Die ökologische Landwirtschaft garantiert höchste Standards in Produktion und Verarbeitung von Lebensmitteln sowie deren Kontrolle vom Feld über den Stall bis zum Ladenregal.

Was sich in der konventionellen Landwirtschaft nur langsam durchsetzt, ist im Öko-Landbau seit Jahrzehnten Standard: die gläserne Produktion. Staatlich zugelassene, unabhängige Kontrollstellen prüfen jährlich die ökologischen Erzeuger und Verarbeiter auf die Einhaltung der strengen Produktions- und Verarbeitungsrichtlinien.

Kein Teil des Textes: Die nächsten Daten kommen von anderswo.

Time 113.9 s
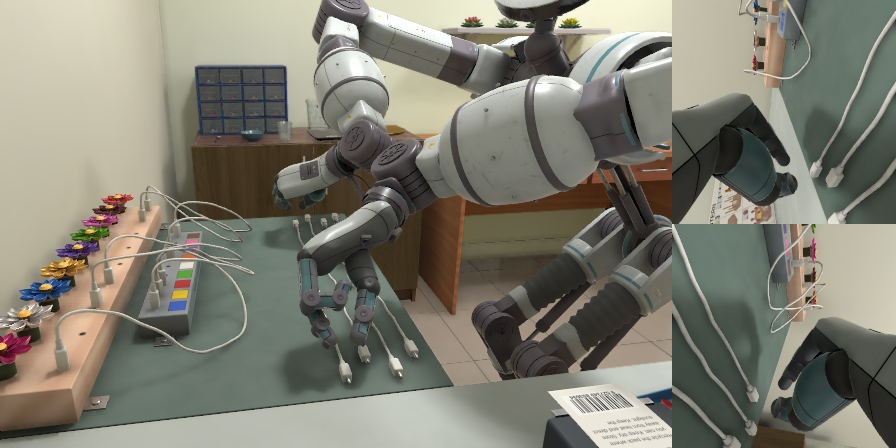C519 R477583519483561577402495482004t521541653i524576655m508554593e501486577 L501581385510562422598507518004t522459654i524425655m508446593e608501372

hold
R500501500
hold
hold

Diese sind von den Verbänden und seit 1991 europaweit geregelt. Dabei haben die Begriffe "Öko" und "Bio" dieselbe Bedeutung. In der überarbeiteten EG-"Öko-Basisverordnung 834/2007 und zwei weiteren Verordnungen (889/2008 und 1235/2008) wird genau definiert, wie landwirtschaftliche Erzeugnisse und Lebensmittel, die als Öko-Produkte gekennzeichnet sind, erzeugt und hergestellt werden müssen. In Deutschland gibt es neun Ökoanbauverbände mit ihren eigenen Zeichen. Sie haben zum Teil noch strengere Regelungen.

Um den Siegel-Dschungel für den Kunden übersichtlicher zu machen, gibt es neben dem deutschen Bio-Siegel (dem grünen Sechseck mit der Beschriftung BIO nach EG-Ökoverordnung) das einheitliche europäische Bio-Siegel (Sterne auf grünem Grund), das seit 2010 alle ökologisch hergestellten Produkte tragen müssen: "Bio" darf sich danach nur nennen, was mindestens 95 Prozent der Grundzutaten aus dem Bio-Landbau enthält. Die weiteren fünf Prozent dürfen nur Zutaten sein, die nicht ökologisch verfügbar sind.